Re: [RFC PATCH 1/5] nvme-pci: add function nvme_submit_vf_cmd to issue admin commands for VF driver.

From: Jason Gunthorpe
Date: Tue Dec 13 2022 - 09:10:03 EST


On Mon, Dec 12, 2022 at 08:50:46AM +0100, Christoph Hellwig wrote:
> On Wed, Dec 07, 2022 at 04:08:02PM -0400, Jason Gunthorpe wrote:
> > However hisilicon managed to do their implementation without this, or
> > rather you could say their "controlling function" is a single MMIO BAR
> > page in their PCI VF and their "controlled function" is the rest of
> > the PCI VF.
>
> Eww. So you need to carefully filter the BAR and can't actually do
> any DMA at all? I'm not sure that is actually practical, especially
> not for something with a lot of state.

Indeed, but it is what they did and the HW should be supported by the
kernel, IMO.

> > If the kernel knows this information then we can find a way for the
> > vfio_device to have pointers to both controlling and controlled
> > objects. I have a suggestion below.
>
> So now we need to write a vfio shim for every function even if there
> is absolutely nothing special about that function? Migrating really
> is the controlling functions behavior, and writing a new vfio bit
> for every controlled thing just does not scale.

Huh? "does not scale?" We are looking at boilerplates of around 20-30
lines to make a VFIO driver for a real PCI device. Why is that even
something we should worry about optimizing?

And when you get into exciting future devices like SIOV you already
need to make a special VFIO driver anyhow.

> Yes, and that's the problem, because they are associated with the
> controlled function, and now we have a communication problem between
> that vfio driver binding to the controlled function and the drive
> that actually controlls live migration that is associated with the
> controlling function. In other words: you've created a giant mess.

So far 100% of the drivers that have been presented, including the two
RFC ones, have entanglements between live migration and vfio. Shifting
things to dev/live_migration doesn't make the "communication problem"
away, it just shifted it into another subsystem.

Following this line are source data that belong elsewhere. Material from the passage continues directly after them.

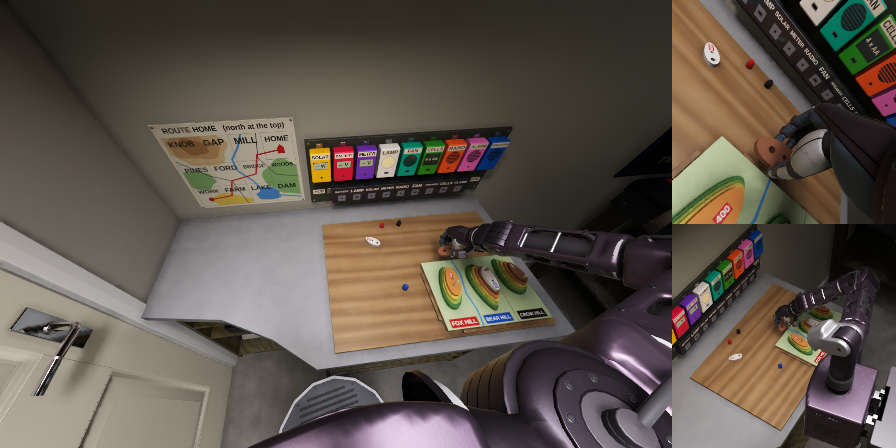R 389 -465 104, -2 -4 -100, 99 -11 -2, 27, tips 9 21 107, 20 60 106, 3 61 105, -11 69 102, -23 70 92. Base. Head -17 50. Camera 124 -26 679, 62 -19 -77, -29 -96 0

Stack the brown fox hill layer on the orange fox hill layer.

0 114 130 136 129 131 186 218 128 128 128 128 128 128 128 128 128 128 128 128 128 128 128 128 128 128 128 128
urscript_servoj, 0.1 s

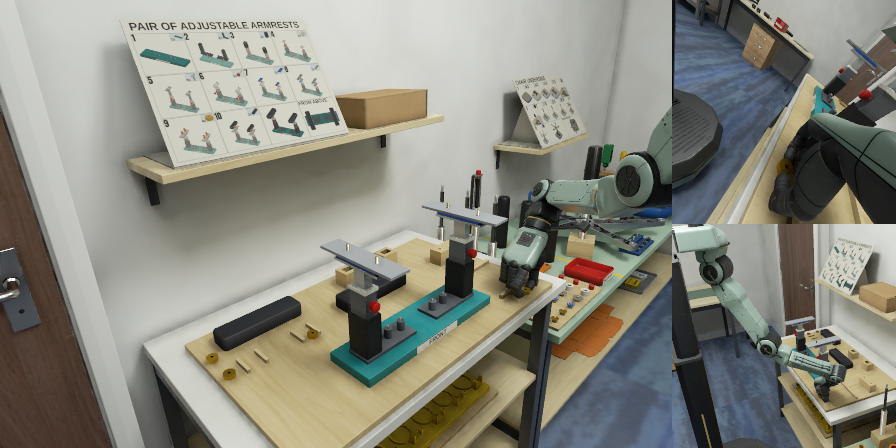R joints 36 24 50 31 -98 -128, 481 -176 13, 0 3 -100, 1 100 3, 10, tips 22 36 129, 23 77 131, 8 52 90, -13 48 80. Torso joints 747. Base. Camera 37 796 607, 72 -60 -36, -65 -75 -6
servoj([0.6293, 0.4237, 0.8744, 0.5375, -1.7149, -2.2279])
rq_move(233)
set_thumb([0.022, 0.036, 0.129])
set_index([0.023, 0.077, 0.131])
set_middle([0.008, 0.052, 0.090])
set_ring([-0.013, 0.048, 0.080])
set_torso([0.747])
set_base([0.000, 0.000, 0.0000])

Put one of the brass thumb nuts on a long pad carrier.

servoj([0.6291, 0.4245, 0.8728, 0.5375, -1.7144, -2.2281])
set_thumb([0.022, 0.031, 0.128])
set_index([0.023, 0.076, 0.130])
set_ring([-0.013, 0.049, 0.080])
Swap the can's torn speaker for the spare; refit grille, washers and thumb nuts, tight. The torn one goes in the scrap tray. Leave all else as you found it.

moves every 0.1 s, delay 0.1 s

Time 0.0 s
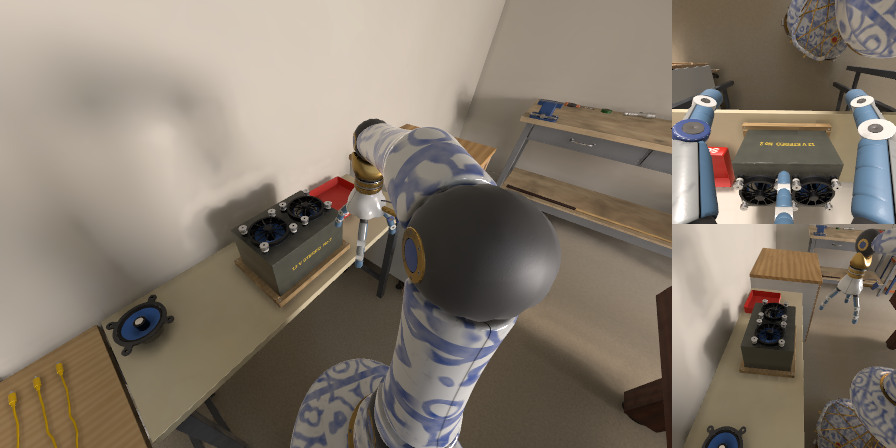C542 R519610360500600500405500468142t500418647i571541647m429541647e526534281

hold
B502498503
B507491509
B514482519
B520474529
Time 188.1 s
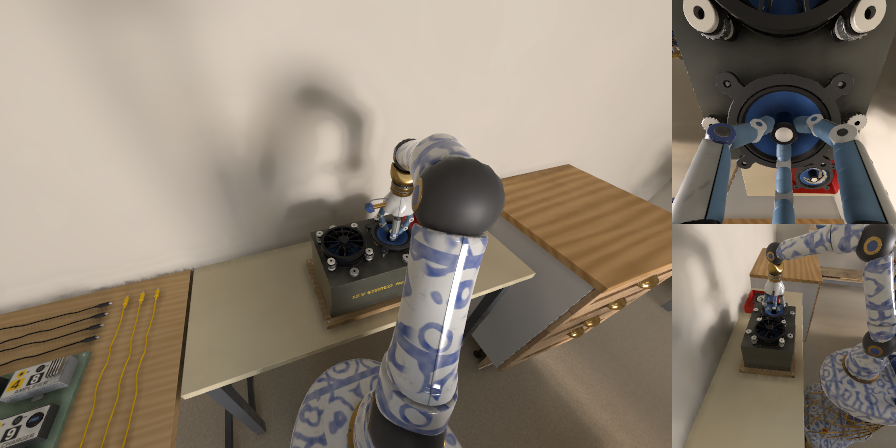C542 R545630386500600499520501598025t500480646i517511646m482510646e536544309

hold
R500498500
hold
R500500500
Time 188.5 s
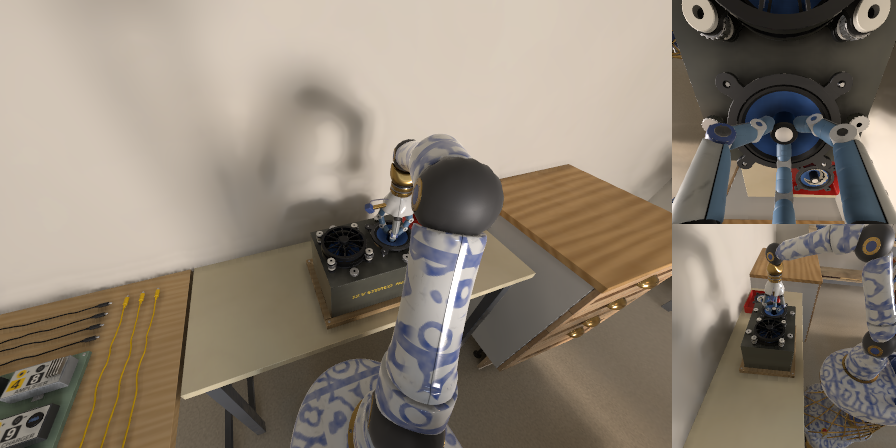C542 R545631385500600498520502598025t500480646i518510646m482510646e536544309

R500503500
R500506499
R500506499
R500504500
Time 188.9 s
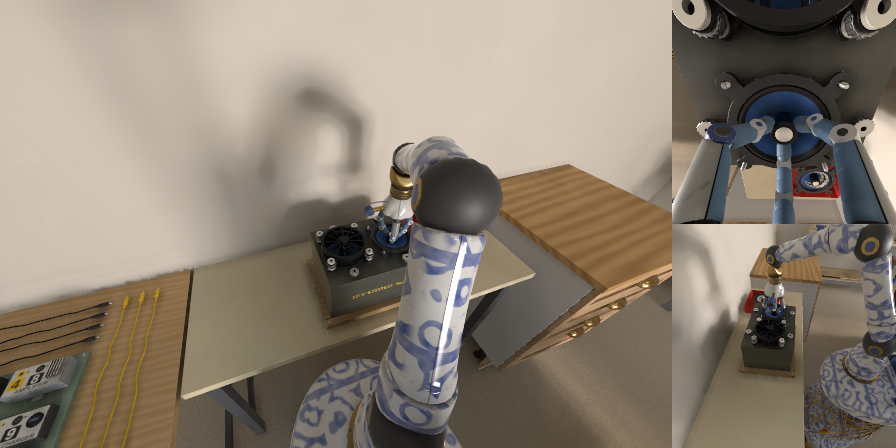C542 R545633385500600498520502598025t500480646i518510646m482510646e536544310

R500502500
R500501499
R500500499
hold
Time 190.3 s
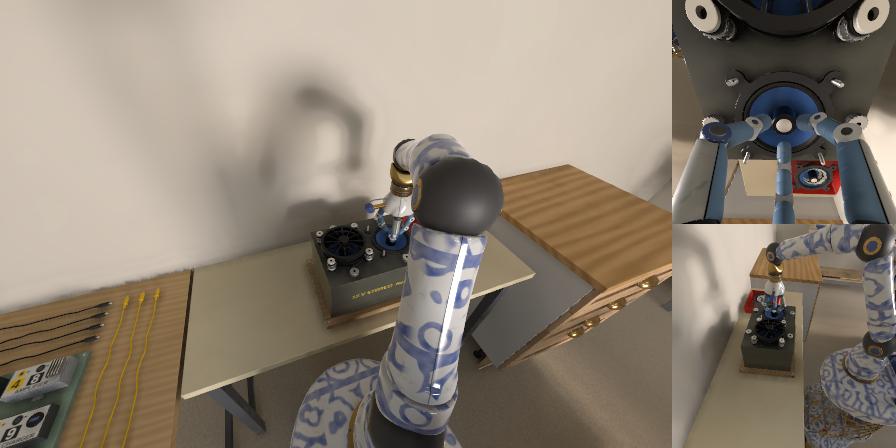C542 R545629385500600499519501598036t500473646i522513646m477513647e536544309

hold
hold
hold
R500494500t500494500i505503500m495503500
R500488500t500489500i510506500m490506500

This is my point, I've yet to even see a driver that meets your
theoretical standard that it can exist without vfio entanglement. So
I'd be much more interested in this idea if we had a stable of drivers
that obviously were harmed by VFIO. We don't have that, and I don't
even think that we ever will, considering both RFC drivers have
devices that also stepped on the mlx5 FLR problem too.

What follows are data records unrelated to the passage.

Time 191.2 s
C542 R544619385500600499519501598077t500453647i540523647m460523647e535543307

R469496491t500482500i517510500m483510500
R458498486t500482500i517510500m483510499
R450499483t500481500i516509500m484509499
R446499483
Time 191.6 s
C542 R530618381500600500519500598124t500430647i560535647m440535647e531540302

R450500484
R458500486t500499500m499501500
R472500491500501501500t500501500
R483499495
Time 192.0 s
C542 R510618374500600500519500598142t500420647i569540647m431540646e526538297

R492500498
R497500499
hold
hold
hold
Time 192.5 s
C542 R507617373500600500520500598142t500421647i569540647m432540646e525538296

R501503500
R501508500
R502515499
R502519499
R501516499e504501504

The FLR thing actually makes sense, becauase it is not actually the
controlling function that is doing the live migration inside the
devices. The controlling function is just a *proxy* to deliver
commands to the controlled function. So FLR on the controlled device
effects commands being executed on the controlling function. It is a
pain.

As it is, live migration is only useful with VFIO, so they are put
together to keep things simpler. The only complexity is the
controlled/controlling issue and for all existing SRIOV PF/VF
relationships we have an OK solution (at least it isn't buggy).

nvme's higher flexability needs more work, but that doesn't mean the
idea is so wrong. I think you are reall overstating the "mess"

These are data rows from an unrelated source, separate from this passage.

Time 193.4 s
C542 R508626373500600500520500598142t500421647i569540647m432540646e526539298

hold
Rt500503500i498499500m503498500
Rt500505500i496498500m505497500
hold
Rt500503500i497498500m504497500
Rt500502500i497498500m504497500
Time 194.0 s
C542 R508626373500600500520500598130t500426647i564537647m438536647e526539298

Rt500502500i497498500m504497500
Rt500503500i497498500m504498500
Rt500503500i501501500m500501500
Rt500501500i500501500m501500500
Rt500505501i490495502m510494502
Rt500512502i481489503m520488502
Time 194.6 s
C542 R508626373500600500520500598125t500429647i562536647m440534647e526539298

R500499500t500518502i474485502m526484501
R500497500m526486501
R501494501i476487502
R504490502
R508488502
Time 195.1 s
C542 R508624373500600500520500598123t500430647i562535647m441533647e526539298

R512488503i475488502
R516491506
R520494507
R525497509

> I'm not proposing to ignore them. But they should not be needed most
> of the time.

I'm not seeing that in the drivers I've looked at.

> > Which is really why this is in VFIO in the first place. It actually is
> > coupled in practice, if not in theory.
>
> So you've created a long term userspace API around working around
> around buggy and/or misdesigned early designs and now want to force
> it down everyones throat?

No, we coupled live migration and VFIO because they are never useful
apart, and we accept that we must find reasonable solutions to linking
the controlling/controlled device because it is necessary in all cases
we've seen.

> > If we accept that drivers/vfio can be the "live migration subsystem"
> > then lets go all the way and have the controlling driver to call
> > vfio_device_group_register() to create the VFIO char device for the
> > controlled function.
>
> While creating the VFs from the PF driver makes a lot more sense,
> remember that vfio is absolutely not the only use case for VFs.
> There are plenty use cases where you want to use them with the normal
> kernel driver as well. So the interface to create VFs needs a now
> to decide if it should be vfio exported, or use the normal kernel
> binding.

Yes, that is why this problem has been open for so long. Fixing it
well requires some reconsideration of how the driver core works :(

It is worse than just VFIO vs one kernel driver, like mlx5 could spawn
a controlled function that is NVMe, VDPA, mlx5, virtio-net, VFIO,
etc.

When we create the function we really want to tell the device what
kind of function it is, and that also tells the kernel what driver
should be bound to it.

mlx5 even has weird limitations, like a controlled function that is
live migration capable has fewer features than a function that is
not. So the user must specify what parameters it wants the controlled
function to have..

Jason